One of the traps into which researchers tend to fall is focusing on the hard cases.  This is understandable, since the hard cases are (a) the interesting ones and (b) the publishable ones.  However, building an immense theoretical framework that does a bit better than the state of the art on a handful of corner cases while failing abysmally on more mundane problems is far from useful.  If you’re producing a software tool, the best you can claim is that you’ve produced something very specialized.

If you’re trying to build a general model of How Things Work™, though, you’ve merely failed.  Failing in an interesting and constructive way is the consolation prize.

Some of you may have heard that a gentleman-and-a-scholar by the name of Vinay Deolalikar has presented a proof that P≠NP.  (Briefly, this would show that a large class of problems — NP-Complete — which everyone thinks are really hard to solve efficiently really are really hard to solve efficiently.  Much like Fermat’s last theorem before Wiles and friends came along, this is a result that everyone basically believes but no-one has been able to prove.)  Cranks have been “proving” that P≠NP (or, more commonly, that P=NP) for decades, but Deolalikar’s attempt at a proof is of much higher quality — and is being taken seriously by the theoretical computing science community.  While this paper presents a novel (and insightful, and likely quite useful) approach to complexity proofs and clearly advances the state of the art in proving things about algorithms, most qualified observers are skeptical that it manages to prove its thesis.

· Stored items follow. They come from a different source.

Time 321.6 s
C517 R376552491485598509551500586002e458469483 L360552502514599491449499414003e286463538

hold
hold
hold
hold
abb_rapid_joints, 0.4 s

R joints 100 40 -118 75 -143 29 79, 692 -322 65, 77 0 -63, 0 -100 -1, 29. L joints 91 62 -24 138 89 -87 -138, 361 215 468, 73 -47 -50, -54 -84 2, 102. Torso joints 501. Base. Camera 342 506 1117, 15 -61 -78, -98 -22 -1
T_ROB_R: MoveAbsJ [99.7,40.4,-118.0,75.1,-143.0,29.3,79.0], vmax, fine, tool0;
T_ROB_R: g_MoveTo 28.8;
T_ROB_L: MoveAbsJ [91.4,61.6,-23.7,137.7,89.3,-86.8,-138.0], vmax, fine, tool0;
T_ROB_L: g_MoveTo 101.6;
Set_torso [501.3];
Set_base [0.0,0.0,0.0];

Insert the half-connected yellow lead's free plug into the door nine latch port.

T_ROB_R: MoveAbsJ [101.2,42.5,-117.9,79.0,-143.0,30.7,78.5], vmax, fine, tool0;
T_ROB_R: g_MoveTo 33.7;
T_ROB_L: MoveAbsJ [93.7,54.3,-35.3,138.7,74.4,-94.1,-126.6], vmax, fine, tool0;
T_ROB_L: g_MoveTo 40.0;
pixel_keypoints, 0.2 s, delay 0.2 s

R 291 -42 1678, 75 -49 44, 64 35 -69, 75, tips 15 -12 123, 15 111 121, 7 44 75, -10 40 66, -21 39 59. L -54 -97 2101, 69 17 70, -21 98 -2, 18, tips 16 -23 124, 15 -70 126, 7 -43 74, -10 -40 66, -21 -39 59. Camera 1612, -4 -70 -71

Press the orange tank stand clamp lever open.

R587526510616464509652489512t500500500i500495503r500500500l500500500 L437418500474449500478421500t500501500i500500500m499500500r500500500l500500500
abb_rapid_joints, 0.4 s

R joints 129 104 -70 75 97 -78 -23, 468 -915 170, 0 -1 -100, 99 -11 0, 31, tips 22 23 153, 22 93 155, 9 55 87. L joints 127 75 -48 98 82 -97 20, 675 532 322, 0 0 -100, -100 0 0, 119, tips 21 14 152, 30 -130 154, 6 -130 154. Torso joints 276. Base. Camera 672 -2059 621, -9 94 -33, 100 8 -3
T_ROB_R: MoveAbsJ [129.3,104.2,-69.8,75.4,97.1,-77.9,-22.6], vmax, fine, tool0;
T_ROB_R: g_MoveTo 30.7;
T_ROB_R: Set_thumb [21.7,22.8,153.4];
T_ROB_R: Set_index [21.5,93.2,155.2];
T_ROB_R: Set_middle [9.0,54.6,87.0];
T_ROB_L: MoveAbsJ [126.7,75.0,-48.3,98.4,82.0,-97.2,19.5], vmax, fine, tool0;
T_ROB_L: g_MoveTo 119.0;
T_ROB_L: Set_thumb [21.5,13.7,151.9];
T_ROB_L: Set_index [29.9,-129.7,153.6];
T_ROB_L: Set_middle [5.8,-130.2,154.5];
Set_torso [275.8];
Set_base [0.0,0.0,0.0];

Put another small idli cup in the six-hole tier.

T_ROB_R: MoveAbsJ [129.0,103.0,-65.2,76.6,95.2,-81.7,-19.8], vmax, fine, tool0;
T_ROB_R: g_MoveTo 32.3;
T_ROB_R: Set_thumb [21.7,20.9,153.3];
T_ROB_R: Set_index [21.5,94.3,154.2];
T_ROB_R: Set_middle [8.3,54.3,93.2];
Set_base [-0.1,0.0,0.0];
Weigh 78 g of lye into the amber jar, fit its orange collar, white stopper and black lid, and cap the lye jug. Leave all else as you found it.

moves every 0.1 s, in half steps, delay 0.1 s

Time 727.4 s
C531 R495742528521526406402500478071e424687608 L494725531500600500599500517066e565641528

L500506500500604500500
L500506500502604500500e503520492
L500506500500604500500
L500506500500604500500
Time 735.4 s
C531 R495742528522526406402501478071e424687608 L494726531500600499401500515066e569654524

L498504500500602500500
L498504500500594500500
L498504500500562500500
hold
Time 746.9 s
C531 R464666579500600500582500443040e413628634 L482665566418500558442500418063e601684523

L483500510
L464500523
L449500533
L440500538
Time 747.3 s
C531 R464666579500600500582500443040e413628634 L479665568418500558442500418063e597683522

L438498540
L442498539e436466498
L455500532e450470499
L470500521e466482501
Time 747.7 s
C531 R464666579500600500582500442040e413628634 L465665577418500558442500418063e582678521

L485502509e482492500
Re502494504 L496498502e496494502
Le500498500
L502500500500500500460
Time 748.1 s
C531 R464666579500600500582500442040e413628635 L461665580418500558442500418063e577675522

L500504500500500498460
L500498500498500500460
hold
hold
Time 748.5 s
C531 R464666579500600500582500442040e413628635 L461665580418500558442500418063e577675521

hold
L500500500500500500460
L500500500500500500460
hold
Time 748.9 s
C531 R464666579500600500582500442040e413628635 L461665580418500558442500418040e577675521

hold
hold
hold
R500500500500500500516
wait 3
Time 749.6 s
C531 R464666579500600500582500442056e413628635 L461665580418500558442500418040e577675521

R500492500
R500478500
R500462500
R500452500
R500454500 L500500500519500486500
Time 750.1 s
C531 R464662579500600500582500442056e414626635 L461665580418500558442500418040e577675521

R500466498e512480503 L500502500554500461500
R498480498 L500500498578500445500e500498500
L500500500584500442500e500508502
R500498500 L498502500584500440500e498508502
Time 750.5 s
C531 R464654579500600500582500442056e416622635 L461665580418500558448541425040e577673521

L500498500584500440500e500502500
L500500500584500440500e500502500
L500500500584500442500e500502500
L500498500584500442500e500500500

The basic problem, as I’m given to understand it, is that Deolalikar’s approach proves too much.  Scott Aaronson notes:

As many others have already said, and as the BBC News piece hints at, the clearest reason for skepticism is (basically) that Deolalikar hasn’t convincingly explained why his approach doesn’t also prove problems are hard that are already known to be easy.  This is the simplest sanity check for any attempted proof of P≠NP: if you’re showing that an NP-complete problem like 3SAT is not in P, then your proof had better fail for related problems like 2SAT and XOR-SAT, which are known to be in P.  Everyone agrees that, if Deolalikar can’t answer this objection, the proof is toast.

Translating that out of TCS-speak: 2SAT is known to be an easy problem.  (Its relative, 3SAT, is a canonical example of an NP-Complete problem.)  If Deolalikar’s proof of P≠NP also “proves” that 2SAT is hard, it simply fails.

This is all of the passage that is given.